Regarding Mr. Hoglund’s post, the “Jacksonians” occupy an aggressive but “swing” position in American politics according to the taxonomy developed by Walter Russell Mead ( a subject Dave has previously explored in his informative posts here and here). Their attitude might be epitomized by the military writer Ralph Peters – they are seekers of clean and clear victories and have scant patience for the building of nations. Despite my being more ” Wilsonian” than is Hoglund, he has keyed on to the same problem that I have discerned (frankly, the current foreign policy process is going to produce mediocre results regardless of whether the president is a neoconservative adventurer or a dovish isolationist – the bureaucracies pursue their agendas under every president). An excerpt from “Taming the Turf Wars “:

“The topics cited in the Article I cover in Reforming the Intelligence Community, which looks at the massive and internecine ‘turf wars’ as the main problem for the IC and getting the best cross-specialization INTEL available for multi-level analysis and then synthesis of knowledge. This would require not only a complete overhaul of how work is approached, but remove the Agencies from the ‘product ownership’ area and put them into a ‘skills management’ role. By enforcing the idea that certain types of INTEL can stand alone, the entire IC is dysfunctional as there is no lower level cross-agency working system. Thus each Agency gets its own view of the INTEL it *has* but no ability to synthesize across many Agencies and outlooks. Here non-traditional INTs such as economic and agricultural forecasting would also come into play for a full synthesis of necessary knowledge types available. By removing the Agency fiefdoms and making INTEL gathering and analysis a shared Community Level activity, the internecine turf wars are removed and Agencies are judged on how well they manage contributed skills within the Community at large, not how much work product and viewpoint they turn out. This does require moving clandestine ops back to something directly under Presidential control, like the old OSS. They can be sent to gather specific INT needs, but only with full knowledge and approval of the President.”

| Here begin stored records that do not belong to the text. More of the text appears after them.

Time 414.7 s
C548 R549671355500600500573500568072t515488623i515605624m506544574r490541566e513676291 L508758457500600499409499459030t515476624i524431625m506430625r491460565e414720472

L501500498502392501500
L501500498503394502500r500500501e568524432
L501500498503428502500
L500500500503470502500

Aside from my remarks that Bruce has published, the National Intelligence Council is supposed to help in the synthesizing process and was somewhat more aggressive in doing so, reportedly, under NID John Negroponte. Assuming that was the case, that synthesis is being layered on top of the analytical process, like frosting on a cake, rather than occurring in the mixing of the batter by the analytical ” cooks”. There people out in the blogosphere with direct experience working in the IC and the NIC who are better placed than I to comment further here.

A further point on synthesis, I had envisioned these field teams be appropriately IT-networked so as to allow continuous virtual as well as F2F collaboration. Critt Jarvis at Conversationbase, himself a former member of the IC community, responded with a post “Modern foreign policy execution needs mass collaboration“, tying my idea to the principles enunciated in the networked book Wikinomics and to Dr. Barnett’s A-Z Ruleset. Further and deeper exploration of the topic of the intersection of the IC with the tools of IT can be had by diving into the archives of Haft of the Spear and Kent’s Imperative, both of which I heartily recommend.